Jusqu’ici rien de plus clair. Mais avec le rigsraad (?), si souvent torturé par le caprice et l’intérêt germanique, nous entrons dans la nébuleuse allemande.
Par la constitution de 1855, le rigsraad, comprenant les affaires de toutes les dépendances de la couronne, était une chambre unique, fruit d’un suffrage restreint et d’une combinaison passablement compliquée.
Cette chambre fonctionna librement jusqu’en 1856, époque à laquelle la confédération germanique s’aperçut tout à cop que le rigsraad se trouvait par essence incompatible avec les lois fondamentales de la Confédération; qu’en conséquence il était de toute nécessité que le Holstein et le Lavenbourg, qui font partie des états allemands, fussent au plus vite soustraits à l’action du rigsraad.
En quoi le rigsraad (illisible) de la constitution de 1855, était-il par essence incompatible avec les lois fondamentales de la confédération germanique? Voilà ce qu’on n’a jamais pu savoir, malgré trois ou quatre mille pages écrites pour élucider la question.
D’abord, le Danemark résista aux exigences tardives de l’Allemagne qui avait mis trois ans à s’apercevoir d’un fait aussi grave; mais la confédération menaça d’une intervention armée et il fallut céder, à partir de ce moment, les deux duchés allemands, tout en faisant partie de la couronne de Danemark, échappèrent à l’action du rigsraad. Cette position anormale dure encore, car la constitution du 18 novembre dernier n’y a point remédié.
En quoi cette constitution a-t-elle donc pu exciter les susceptibilités de la Confédération, susceptibilités qui ont amené le conflit actuel que la Confédération déplore sans doute elle-même aujourd’hui dans son propre intérêt?
Voici: par cette constitution, le rigsraad, au lieu de n’être formé que par une chambre, se trouve composé de deux chambres, dont l’une doit être le produit du suffrage universel direct, l’autre du produit du suffrage universel aussi, mais avec un sens électoral basé sur un impôt de 200 écus ou un revenu de 1,200 écus.
C’est là toute la différence. Évidemment le Sleswig qui continue de faire, au moyen de la chambre qui lui est propre, ses affaires d’intérieur, ne se trouve pas incorporé au royaume de Danemark, par le fait seul de ce nouveau système de rigsraad à deux chambres. Il est incontestable toutefois, que la conséquence de ce changement de système sera d’attirer dans le rigsraad un plus grand nombre de députés scandinaves, au détriment des députés allemands.

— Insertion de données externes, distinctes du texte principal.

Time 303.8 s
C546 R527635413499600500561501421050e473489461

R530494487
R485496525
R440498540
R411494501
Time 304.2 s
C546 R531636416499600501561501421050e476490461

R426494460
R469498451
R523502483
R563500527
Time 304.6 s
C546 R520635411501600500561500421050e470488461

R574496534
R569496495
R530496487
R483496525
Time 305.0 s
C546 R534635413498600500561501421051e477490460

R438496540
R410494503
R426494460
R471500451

Mais si dans une dépêche malheureuse de 1861 le représentant du Danemark s’est engagé à ne jamais incorporer le Sleswig au royaume, ni même à prendre jamais aucune mesure pouvant amener ce résultat, cette dépêche n’était point un traité, et elle ne doit être considérée que comme l’expression d’une volonté particulière inspirée par la situation du moment.
En tout cas, il n’y avait pas de quoi s’alarmer comme l’a fait la Confédération, et c’est vraiment un spectacle étrange et triste de voir l’Autriche et la Prusse réunies pour marcher ensemble contre un petit peuple inoffensif et éminemment pacifique, à la délivrance du Sleswig opprimé au nom du principe des nationalités.

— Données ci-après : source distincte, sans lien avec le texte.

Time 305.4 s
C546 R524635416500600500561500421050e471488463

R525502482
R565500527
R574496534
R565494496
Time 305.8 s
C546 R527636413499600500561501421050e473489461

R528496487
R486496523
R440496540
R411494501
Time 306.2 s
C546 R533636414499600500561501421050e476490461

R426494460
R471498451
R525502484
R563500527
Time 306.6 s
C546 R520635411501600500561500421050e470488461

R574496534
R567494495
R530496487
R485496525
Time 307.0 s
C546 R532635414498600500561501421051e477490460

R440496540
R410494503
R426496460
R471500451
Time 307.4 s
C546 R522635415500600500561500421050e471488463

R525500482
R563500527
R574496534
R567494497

Les dames de la société de Copenhague se sont faites marchandes pour un jour et ont ouvert boutique au profit des blessés danois. Les élégantes et gracieuses marchandes ont joint à leur commerce de détail quelques petites industries qui ont réussi à merveille. Il en est qui ont organisé des loteries, et la plus jolie femme de Copenhague, où il y a tant de jolies femmes, s’est fait.... bonne aventure.

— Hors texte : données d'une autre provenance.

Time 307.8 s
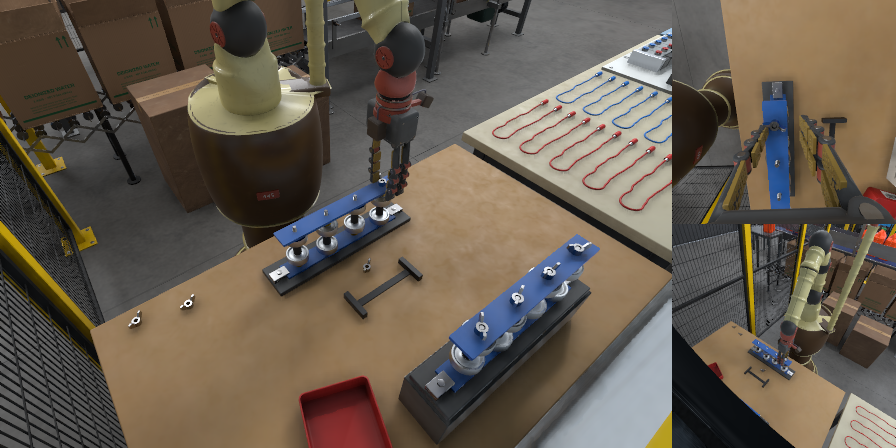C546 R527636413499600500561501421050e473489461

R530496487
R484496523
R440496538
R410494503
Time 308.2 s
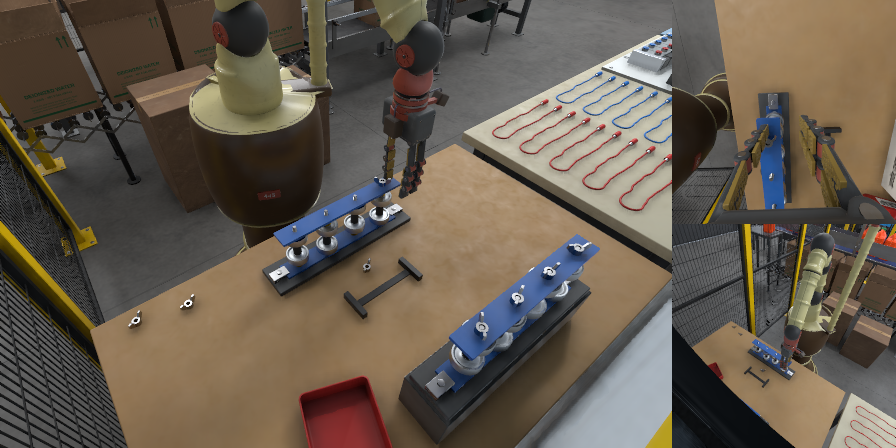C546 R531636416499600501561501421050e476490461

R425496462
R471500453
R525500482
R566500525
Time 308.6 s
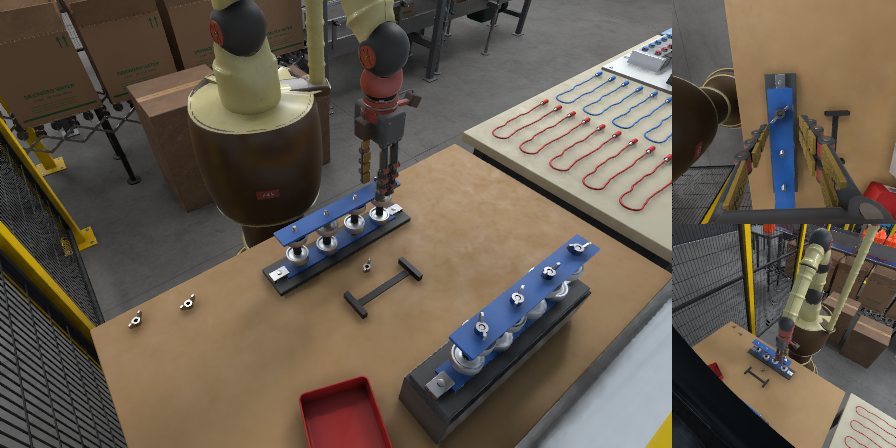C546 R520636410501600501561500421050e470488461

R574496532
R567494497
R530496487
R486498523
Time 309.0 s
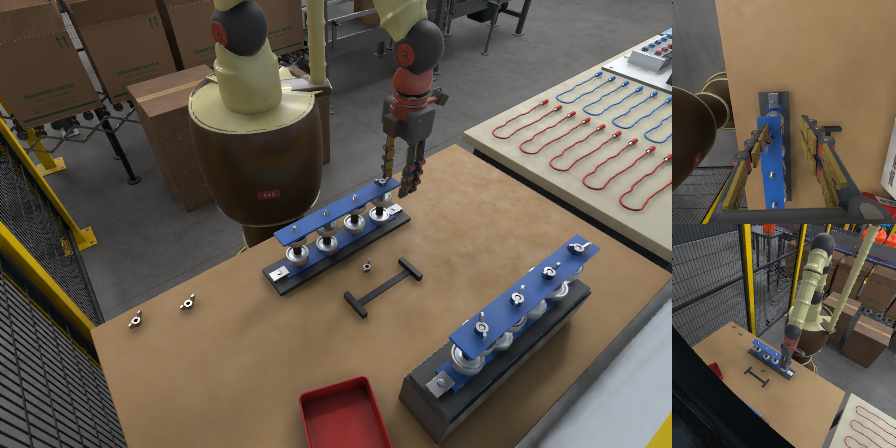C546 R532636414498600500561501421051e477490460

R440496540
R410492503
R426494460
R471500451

Comme tout le monde ici, j’ai porté mon obole pour le soulagement de l’infortuné. Il m’en a coûté deux risdales, moins que rien, pour connaître mon avenir d’après la sorcière du lieu. Cette intéressante Pythonisse m’a prédit les choses du monde les plus galantes... et en français, ce qui en doublait le prix à mes yeux.
La charité ne s’intéresse pas seulement aux blessés, elle s’étend aux familles rendues nécessiteuses par la perte ou l’éloignement du chef de la communauté. Des sommes assez fortes déjà ont été recueillies dans ce but au moyen de souscriptions.
On parle d’une adresse à l’Europe signée par la population toute entière du Danemark. Hélas! pendant qu’on signera cette adresse et on la signe, les canons austro-prussiens feront leur œuvre à Duppel.